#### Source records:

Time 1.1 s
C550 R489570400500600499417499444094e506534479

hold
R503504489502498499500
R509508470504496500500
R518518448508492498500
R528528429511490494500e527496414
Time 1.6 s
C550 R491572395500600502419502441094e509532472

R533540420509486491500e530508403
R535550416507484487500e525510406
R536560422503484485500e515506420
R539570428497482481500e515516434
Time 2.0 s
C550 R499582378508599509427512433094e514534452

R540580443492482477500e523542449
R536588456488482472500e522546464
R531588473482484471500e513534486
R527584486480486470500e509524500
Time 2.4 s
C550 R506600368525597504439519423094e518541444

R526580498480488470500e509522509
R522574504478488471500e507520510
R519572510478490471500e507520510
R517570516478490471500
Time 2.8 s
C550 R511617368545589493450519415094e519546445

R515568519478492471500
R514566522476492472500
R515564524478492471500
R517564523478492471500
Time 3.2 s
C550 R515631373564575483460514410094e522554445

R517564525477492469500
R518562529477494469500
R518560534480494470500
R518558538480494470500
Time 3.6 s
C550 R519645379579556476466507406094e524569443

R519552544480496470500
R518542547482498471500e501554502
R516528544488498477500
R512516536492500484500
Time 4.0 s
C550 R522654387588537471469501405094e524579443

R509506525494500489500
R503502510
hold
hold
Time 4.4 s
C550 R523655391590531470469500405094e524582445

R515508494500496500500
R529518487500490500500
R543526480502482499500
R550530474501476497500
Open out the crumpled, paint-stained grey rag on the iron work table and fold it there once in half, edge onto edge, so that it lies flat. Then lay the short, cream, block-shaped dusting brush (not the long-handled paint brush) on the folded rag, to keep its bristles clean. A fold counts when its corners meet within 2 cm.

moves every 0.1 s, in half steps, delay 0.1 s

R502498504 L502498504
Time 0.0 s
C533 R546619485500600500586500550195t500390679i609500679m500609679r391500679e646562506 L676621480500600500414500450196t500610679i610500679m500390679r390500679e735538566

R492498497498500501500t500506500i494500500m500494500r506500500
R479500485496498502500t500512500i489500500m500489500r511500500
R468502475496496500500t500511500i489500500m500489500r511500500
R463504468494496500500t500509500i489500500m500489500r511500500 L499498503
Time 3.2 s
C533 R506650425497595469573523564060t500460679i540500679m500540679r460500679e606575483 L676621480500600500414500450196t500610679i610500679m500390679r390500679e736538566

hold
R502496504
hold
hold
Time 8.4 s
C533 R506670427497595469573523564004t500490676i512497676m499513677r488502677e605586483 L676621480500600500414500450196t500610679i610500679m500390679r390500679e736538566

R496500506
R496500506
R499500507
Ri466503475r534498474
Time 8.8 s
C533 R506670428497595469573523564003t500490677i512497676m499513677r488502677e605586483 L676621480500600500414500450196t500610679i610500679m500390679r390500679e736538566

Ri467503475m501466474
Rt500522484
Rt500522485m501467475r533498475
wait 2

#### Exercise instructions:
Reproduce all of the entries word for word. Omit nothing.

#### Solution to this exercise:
Time 1.1 s
C550 R489570400500600499417499444094e506534479

hold
R503504489502498499500
R509508470504496500500
R518518448508492498500
R528528429511490494500e527496414
Time 1.6 s
C550 R491572395500600502419502441094e509532472

R533540420509486491500e530508403
R535550416507484487500e525510406
R536560422503484485500e515506420
R539570428497482481500e515516434
Time 2.0 s
C550 R499582378508599509427512433094e514534452

R540580443492482477500e523542449
R536588456488482472500e522546464
R531588473482484471500e513534486
R527584486480486470500e509524500
Time 2.4 s
C550 R506600368525597504439519423094e518541444

R526580498480488470500e509522509
R522574504478488471500e507520510
R519572510478490471500e507520510
R517570516478490471500
Time 2.8 s
C550 R511617368545589493450519415094e519546445

R515568519478492471500
R514566522476492472500
R515564524478492471500
R517564523478492471500
Time 3.2 s
C550 R515631373564575483460514410094e522554445

R517564525477492469500
R518562529477494469500
R518560534480494470500
R518558538480494470500
Time 3.6 s
C550 R519645379579556476466507406094e524569443

R519552544480496470500
R518542547482498471500e501554502
R516528544488498477500
R512516536492500484500
Time 4.0 s
C550 R522654387588537471469501405094e524579443

R509506525494500489500
R503502510
hold
hold
Time 4.4 s
C550 R523655391590531470469500405094e524582445

R515508494500496500500
R529518487500490500500
R543526480502482499500
R550530474501476497500
Open out the crumpled, paint-stained grey rag on the iron work table and fold it there once in half, edge onto edge, so that it lies flat. Then lay the short, cream, block-shaped dusting brush (not the long-handled paint brush) on the folded rag, to keep its bristles clean. A fold counts when its corners meet within 2 cm.

moves every 0.1 s, in half steps, delay 0.1 s

R502498504 L502498504
Time 0.0 s
C533 R546619485500600500586500550195t500390679i609500679m500609679r391500679e646562506 L676621480500600500414500450196t500610679i610500679m500390679r390500679e735538566

R492498497498500501500t500506500i494500500m500494500r506500500
R479500485496498502500t500512500i489500500m500489500r511500500
R468502475496496500500t500511500i489500500m500489500r511500500
R463504468494496500500t500509500i489500500m500489500r511500500 L499498503
Time 3.2 s
C533 R506650425497595469573523564060t500460679i540500679m500540679r460500679e606575483 L676621480500600500414500450196t500610679i610500679m500390679r390500679e736538566

hold
R502496504
hold
hold
Time 8.4 s
C533 R506670427497595469573523564004t500490676i512497676m499513677r488502677e605586483 L676621480500600500414500450196t500610679i610500679m500390679r390500679e736538566

R496500506
R496500506
R499500507
Ri466503475r534498474
Time 8.8 s
C533 R506670428497595469573523564003t500490677i512497676m499513677r488502677e605586483 L676621480500600500414500450196t500610679i610500679m500390679r390500679e736538566

Ri467503475m501466474
Rt500522484
Rt500522485m501467475r533498475
wait 2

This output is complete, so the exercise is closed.